Border Patrol, Social Media and Transnational Messaging

Kathleen Christie


Social media has penetrated every aspect of society and provided people with instant gratification and communication avenues. Social media is also a low-cost, high-capacity vehicle for law enforcement to communicate with the public. However, law enforcement agencies are only beginning to use this tool for community engagement. Police departments have leveraged Facebook to share photographs of officers assisting the public or officers participating in events within the community.

Since 1924, U.S. Border Patrol agents have worked diligently within its communities to educate the public on the Border Patrol mission. In 2003, the Border Patrol became a component of the recently formed Customs and Border Protection (CBP). At this time, all public affairs duties were moved to the CBP Public Affairs Office. The CBP Public Affairs Office controls all messaging to the public. CBP also leverages social media; Border Patrol may use social media as well, but only under the CBP umbrella. In other words, Border Patrol does not have specific social media accounts with the Border Patrol logo or that are used by agents in the field. CBP lacks a specific policy for social media use and relies on users to adhere to a common-sense approach to using social media platforms. Border Patrol should be able to leverage social media to engage with citizens in Canada and Mexico in support of the transnational mission to disrupt and degrade the transnational criminal organizations.

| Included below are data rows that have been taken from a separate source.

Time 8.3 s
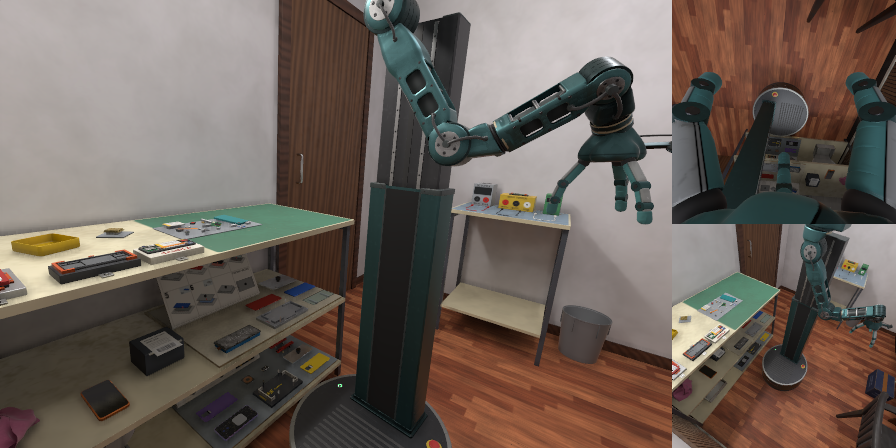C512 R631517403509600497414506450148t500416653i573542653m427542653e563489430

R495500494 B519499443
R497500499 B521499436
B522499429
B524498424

This thesis examines social media use in Canada and Mexico to determine if there is an adequate audience for Border Patrol engagement via social media. Social media policies of the U.S. Army, State Department, Department of the Interior, New York Police Department, Seattle Police Department, and Honolulu Police Department are analyzed to determine their best practices and policy gaps. The paper then examines police department use of social media to evaluate methods for adoption by the Border Patrol. Police departments utilize social media in various ways, such as for community engagement, conflict resolution, crime solving, and disaster management.

Border Patrol should be able to leverage its own social media accounts for community engagement and not rely solely on CBP social media accounts. Border Patrol will need to develop a social media policy to protect users and the integrity of the organization. Agents using social media will need to be trained on the common dos and don’ts for social media use and how to reach the target audience. CBP must amend its media policies to add social media use in order to protect users and the agency.